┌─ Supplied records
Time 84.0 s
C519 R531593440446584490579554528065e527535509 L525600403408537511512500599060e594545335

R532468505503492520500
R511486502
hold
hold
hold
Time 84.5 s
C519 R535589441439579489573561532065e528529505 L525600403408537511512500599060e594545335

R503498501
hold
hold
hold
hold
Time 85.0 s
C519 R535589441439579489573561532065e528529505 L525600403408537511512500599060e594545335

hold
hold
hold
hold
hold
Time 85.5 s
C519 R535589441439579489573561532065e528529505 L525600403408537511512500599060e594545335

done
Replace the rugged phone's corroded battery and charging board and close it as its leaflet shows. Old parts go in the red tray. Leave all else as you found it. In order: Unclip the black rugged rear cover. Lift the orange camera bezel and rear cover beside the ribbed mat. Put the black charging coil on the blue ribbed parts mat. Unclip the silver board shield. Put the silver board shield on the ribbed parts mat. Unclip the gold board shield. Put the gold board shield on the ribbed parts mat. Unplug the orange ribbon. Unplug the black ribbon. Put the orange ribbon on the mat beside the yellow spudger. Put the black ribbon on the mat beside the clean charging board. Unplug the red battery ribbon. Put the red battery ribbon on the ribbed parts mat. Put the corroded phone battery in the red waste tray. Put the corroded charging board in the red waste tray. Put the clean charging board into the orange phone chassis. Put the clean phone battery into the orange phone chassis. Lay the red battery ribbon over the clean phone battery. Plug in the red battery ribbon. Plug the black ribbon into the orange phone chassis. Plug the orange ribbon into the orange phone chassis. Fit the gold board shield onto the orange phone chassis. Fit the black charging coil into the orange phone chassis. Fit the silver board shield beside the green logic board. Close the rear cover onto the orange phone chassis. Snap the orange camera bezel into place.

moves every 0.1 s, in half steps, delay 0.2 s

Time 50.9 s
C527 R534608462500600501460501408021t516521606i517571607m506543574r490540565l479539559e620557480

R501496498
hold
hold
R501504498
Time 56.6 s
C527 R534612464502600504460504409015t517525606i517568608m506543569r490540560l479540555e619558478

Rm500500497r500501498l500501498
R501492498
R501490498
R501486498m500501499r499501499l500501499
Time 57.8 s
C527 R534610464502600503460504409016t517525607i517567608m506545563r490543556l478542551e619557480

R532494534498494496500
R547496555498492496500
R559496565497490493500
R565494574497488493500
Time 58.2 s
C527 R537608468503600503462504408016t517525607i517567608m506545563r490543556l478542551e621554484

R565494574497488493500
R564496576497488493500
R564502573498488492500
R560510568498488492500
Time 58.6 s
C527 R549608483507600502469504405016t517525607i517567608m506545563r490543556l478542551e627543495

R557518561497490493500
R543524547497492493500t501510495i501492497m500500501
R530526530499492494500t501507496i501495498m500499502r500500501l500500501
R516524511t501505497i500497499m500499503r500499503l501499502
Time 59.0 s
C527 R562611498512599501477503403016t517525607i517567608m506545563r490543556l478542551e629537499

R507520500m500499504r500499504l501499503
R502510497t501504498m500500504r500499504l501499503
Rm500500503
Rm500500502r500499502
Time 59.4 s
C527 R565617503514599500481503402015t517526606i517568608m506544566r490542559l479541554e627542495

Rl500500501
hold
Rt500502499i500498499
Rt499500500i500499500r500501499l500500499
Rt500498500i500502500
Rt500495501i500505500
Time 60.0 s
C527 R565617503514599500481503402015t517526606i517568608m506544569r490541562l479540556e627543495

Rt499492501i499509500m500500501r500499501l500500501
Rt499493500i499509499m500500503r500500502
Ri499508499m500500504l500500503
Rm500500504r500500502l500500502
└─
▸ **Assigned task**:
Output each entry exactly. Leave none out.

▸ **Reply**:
Time 84.0 s
C519 R531593440446584490579554528065e527535509 L525600403408537511512500599060e594545335

R532468505503492520500
R511486502
hold
hold
hold
Time 84.5 s
C519 R535589441439579489573561532065e528529505 L525600403408537511512500599060e594545335

R503498501
hold
hold
hold
hold
Time 85.0 s
C519 R535589441439579489573561532065e528529505 L525600403408537511512500599060e594545335

hold
hold
hold
hold
hold
Time 85.5 s
C519 R535589441439579489573561532065e528529505 L525600403408537511512500599060e594545335

done
Replace the rugged phone's corroded battery and charging board and close it as its leaflet shows. Old parts go in the red tray. Leave all else as you found it. In order: Unclip the black rugged rear cover. Lift the orange camera bezel and rear cover beside the ribbed mat. Put the black charging coil on the blue ribbed parts mat. Unclip the silver board shield. Put the silver board shield on the ribbed parts mat. Unclip the gold board shield. Put the gold board shield on the ribbed parts mat. Unplug the orange ribbon. Unplug the black ribbon. Put the orange ribbon on the mat beside the yellow spudger. Put the black ribbon on the mat beside the clean charging board. Unplug the red battery ribbon. Put the red battery ribbon on the ribbed parts mat. Put the corroded phone battery in the red waste tray. Put the corroded charging board in the red waste tray. Put the clean charging board into the orange phone chassis. Put the clean phone battery into the orange phone chassis. Lay the red battery ribbon over the clean phone battery. Plug in the red battery ribbon. Plug the black ribbon into the orange phone chassis. Plug the orange ribbon into the orange phone chassis. Fit the gold board shield onto the orange phone chassis. Fit the black charging coil into the orange phone chassis. Fit the silver board shield beside the green logic board. Close the rear cover onto the orange phone chassis. Snap the orange camera bezel into place.

moves every 0.1 s, in half steps, delay 0.2 s

Time 50.9 s
C527 R534608462500600501460501408021t516521606i517571607m506543574r490540565l479539559e620557480

R501496498
hold
hold
R501504498
Time 56.6 s
C527 R534612464502600504460504409015t517525606i517568608m506543569r490540560l479540555e619558478

Rm500500497r500501498l500501498
R501492498
R501490498
R501486498m500501499r499501499l500501499
Time 57.8 s
C527 R534610464502600503460504409016t517525607i517567608m506545563r490543556l478542551e619557480

R532494534498494496500
R547496555498492496500
R559496565497490493500
R565494574497488493500
Time 58.2 s
C527 R537608468503600503462504408016t517525607i517567608m506545563r490543556l478542551e621554484

R565494574497488493500
R564496576497488493500
R564502573498488492500
R560510568498488492500
Time 58.6 s
C527 R549608483507600502469504405016t517525607i517567608m506545563r490543556l478542551e627543495

R557518561497490493500
R543524547497492493500t501510495i501492497m500500501
R530526530499492494500t501507496i501495498m500499502r500500501l500500501
R516524511t501505497i500497499m500499503r500499503l501499502
Time 59.0 s
C527 R562611498512599501477503403016t517525607i517567608m506545563r490543556l478542551e629537499

R507520500m500499504r500499504l501499503
R502510497t501504498m500500504r500499504l501499503
Rm500500503
Rm500500502r500499502
Time 59.4 s
C527 R565617503514599500481503402015t517526606i517568608m506544566r490542559l479541554e627542495

Rl500500501
hold
Rt500502499i500498499
Rt499500500i500499500r500501499l500500499
Rt500498500i500502500
Rt500495501i500505500
Time 60.0 s
C527 R565617503514599500481503402015t517526606i517568608m506544569r490541562l479540556e627543495

Rt499492501i499509500m500500501r500499501l500500501
Rt499493500i499509499m500500503r500500502
Ri499508499m500500504l500500503
Rm500500504r500500502l500500502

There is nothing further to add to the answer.